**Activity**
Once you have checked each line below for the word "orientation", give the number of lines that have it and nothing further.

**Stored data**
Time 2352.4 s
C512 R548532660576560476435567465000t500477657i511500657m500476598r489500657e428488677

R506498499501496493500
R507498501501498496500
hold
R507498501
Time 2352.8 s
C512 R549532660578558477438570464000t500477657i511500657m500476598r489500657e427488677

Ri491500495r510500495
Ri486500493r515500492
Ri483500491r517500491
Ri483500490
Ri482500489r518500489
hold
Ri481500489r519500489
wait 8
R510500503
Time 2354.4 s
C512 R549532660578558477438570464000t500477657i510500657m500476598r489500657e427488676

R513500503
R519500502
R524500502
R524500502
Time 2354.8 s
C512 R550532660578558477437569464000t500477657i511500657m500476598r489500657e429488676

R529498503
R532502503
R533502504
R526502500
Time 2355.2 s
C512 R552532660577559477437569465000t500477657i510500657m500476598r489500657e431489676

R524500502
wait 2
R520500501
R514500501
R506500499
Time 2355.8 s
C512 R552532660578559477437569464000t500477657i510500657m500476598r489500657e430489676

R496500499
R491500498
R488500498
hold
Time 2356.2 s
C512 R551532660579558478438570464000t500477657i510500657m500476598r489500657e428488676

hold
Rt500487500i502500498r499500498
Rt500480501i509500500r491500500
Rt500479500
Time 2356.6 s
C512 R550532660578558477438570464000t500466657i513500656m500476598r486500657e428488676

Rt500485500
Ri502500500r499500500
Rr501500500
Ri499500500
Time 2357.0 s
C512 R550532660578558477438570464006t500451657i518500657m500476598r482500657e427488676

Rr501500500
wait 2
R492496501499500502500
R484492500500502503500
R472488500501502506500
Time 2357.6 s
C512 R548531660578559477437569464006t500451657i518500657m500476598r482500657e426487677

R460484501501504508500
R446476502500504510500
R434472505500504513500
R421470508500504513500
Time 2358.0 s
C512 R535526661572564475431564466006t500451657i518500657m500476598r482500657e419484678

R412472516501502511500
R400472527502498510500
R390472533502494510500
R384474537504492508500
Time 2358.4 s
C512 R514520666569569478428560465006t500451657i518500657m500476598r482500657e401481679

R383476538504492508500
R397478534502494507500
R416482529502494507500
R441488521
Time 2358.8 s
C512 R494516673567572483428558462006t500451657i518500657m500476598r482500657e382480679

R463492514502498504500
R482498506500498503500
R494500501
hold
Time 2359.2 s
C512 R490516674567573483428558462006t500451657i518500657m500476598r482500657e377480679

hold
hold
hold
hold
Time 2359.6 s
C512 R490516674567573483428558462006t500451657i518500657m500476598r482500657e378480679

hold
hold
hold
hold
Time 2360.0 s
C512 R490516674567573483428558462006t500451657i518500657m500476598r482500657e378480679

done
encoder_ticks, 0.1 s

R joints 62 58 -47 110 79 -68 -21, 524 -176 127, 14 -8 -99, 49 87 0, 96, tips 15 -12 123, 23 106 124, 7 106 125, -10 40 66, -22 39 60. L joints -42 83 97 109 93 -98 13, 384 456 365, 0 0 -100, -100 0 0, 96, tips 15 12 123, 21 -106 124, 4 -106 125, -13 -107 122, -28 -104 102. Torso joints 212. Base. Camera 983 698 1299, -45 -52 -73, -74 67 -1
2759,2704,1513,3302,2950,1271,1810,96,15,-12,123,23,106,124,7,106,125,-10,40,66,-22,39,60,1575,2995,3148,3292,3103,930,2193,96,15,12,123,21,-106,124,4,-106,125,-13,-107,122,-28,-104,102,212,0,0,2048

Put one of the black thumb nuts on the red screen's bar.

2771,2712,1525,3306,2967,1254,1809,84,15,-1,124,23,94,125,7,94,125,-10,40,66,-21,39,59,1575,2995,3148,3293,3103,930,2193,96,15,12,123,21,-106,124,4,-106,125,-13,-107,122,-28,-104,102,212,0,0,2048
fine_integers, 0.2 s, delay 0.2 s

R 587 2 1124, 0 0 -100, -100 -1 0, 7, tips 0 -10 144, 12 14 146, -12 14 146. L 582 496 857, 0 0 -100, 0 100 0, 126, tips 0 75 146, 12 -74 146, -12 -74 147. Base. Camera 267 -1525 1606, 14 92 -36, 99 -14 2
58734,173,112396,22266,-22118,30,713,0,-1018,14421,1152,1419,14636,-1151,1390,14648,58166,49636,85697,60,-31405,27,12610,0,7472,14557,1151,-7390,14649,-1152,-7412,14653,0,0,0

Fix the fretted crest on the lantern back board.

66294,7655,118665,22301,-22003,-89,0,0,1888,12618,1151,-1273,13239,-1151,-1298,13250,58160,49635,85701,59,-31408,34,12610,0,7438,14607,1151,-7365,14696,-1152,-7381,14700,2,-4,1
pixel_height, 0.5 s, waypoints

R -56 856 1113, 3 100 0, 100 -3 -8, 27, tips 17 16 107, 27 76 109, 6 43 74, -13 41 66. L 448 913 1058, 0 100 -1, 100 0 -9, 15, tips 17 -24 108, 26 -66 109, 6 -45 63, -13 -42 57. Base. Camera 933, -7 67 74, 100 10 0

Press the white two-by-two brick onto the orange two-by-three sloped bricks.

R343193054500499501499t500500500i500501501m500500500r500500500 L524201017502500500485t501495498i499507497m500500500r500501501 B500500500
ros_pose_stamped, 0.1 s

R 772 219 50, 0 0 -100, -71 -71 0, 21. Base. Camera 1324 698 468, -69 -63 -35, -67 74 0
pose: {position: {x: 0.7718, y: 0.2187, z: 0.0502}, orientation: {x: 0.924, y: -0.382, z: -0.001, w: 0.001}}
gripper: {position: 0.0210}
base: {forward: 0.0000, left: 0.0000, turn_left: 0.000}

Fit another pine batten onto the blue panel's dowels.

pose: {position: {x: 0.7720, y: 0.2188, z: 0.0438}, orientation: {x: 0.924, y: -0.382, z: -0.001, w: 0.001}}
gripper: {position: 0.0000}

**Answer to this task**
2